Bitcoin (BTC) price has stalled in its uptrend after being trapped at the high of $92,000. Cryptocurrency price analysis brought by Coinidol.com.
Since November 13, prices have remained within a limited range. The largest cryptocurrency is trading above the $85,000 support but below the $92,000 barrier. The doji candlestick configuration represents the hesitation between bulls and bears. On the upside, Bitcoin will enter the second round of the uptrend if buyers break above the resistance at $93,318. The second wave will push Bitcoin to record highs of $100,000 and $115,000. In the meantime, Bitcoin is trading in a limited range.
The BTC price is currently above the moving average lines as the uptrend continues. On November 13, a long candlestick wick indicates the recent high. Doji candlesticks are slowing the price movement. The 21-day SMA supports the cryptocurrency.
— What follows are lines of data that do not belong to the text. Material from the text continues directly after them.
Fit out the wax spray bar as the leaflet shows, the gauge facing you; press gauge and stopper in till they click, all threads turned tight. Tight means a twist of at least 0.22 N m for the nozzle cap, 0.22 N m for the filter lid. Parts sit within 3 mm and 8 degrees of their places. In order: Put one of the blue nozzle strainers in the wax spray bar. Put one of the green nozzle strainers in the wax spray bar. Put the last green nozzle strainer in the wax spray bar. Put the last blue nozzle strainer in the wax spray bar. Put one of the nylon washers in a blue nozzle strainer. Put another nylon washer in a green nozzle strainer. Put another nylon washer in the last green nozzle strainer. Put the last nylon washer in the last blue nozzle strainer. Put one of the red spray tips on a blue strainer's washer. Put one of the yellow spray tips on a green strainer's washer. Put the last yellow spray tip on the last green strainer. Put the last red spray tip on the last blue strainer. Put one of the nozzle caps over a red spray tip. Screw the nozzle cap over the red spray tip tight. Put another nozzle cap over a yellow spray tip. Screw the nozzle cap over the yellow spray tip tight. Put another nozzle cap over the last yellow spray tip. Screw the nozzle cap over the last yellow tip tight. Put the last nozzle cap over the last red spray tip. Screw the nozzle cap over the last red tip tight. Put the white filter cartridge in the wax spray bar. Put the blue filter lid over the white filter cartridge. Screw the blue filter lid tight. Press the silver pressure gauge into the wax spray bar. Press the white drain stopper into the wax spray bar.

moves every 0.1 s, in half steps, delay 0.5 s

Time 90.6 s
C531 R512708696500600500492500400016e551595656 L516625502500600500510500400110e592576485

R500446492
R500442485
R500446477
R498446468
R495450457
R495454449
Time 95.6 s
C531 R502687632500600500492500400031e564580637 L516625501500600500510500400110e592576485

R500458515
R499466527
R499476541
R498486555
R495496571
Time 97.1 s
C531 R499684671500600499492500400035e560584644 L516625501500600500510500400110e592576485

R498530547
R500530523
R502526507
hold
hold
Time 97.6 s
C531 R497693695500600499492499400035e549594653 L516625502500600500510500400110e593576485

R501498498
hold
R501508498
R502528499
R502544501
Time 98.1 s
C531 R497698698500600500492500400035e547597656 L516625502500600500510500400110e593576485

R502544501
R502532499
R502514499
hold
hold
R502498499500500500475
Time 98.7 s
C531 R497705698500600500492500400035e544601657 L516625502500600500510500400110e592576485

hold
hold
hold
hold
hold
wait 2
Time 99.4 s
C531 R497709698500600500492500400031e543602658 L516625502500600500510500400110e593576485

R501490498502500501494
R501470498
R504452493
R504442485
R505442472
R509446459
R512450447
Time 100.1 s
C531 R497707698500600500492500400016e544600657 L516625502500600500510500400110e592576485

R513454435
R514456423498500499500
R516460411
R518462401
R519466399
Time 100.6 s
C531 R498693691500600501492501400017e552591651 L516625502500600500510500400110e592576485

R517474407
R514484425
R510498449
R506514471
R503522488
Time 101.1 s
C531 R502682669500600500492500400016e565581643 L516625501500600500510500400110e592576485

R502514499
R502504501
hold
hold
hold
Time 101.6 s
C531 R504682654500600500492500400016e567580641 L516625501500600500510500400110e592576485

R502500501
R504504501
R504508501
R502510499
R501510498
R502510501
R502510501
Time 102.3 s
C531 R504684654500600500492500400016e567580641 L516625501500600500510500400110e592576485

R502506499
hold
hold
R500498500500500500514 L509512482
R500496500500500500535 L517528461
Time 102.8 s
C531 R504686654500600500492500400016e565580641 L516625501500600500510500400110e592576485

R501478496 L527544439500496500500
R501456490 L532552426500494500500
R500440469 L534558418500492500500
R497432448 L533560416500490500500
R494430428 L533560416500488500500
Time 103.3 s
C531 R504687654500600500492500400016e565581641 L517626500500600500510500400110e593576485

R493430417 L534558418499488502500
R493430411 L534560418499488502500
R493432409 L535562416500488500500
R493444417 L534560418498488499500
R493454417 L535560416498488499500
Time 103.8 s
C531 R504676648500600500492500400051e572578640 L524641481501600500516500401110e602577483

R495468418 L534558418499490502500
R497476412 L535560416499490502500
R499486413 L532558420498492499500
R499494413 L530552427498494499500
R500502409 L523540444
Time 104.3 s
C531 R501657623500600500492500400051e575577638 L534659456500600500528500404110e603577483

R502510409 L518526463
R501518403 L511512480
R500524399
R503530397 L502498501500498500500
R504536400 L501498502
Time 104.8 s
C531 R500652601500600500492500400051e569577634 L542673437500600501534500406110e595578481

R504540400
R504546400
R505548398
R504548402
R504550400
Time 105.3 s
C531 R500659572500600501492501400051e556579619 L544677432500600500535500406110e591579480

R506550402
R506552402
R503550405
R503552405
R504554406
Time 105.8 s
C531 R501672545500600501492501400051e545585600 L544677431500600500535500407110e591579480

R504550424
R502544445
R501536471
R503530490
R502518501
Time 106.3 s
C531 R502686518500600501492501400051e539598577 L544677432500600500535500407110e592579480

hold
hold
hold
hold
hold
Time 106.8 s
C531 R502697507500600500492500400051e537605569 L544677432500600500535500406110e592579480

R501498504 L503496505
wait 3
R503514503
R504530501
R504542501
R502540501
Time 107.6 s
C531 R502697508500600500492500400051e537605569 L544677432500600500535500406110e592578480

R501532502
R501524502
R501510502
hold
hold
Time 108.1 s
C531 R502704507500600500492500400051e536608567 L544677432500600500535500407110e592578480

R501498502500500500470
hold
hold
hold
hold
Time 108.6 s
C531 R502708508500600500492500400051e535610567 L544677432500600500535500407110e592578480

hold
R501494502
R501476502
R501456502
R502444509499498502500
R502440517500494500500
The rise will come to a halt as soon as the support line is broken.
Key resistance levels – $80,000 and $100,000
Key support levels – $70,000 and $50,000
The 4-hour chart of Bitcoin shows a sideways movement above the moving averages but below the barrier at $92,500. The bears broke the 21-day SMA twice, but the bulls bought the dips. The uptrend will continue as long as the buyers maintain the 21-day SMA support. Doji candlesticks have caused a marginal price movement.
Disclaimer. This analysis and forecast are the personal opinions of the author. They are not a recommendation to buy or sell cryptocurrency and should not be viewed as an endorsement by CoinIdol. Readers should do their research before investing in funds.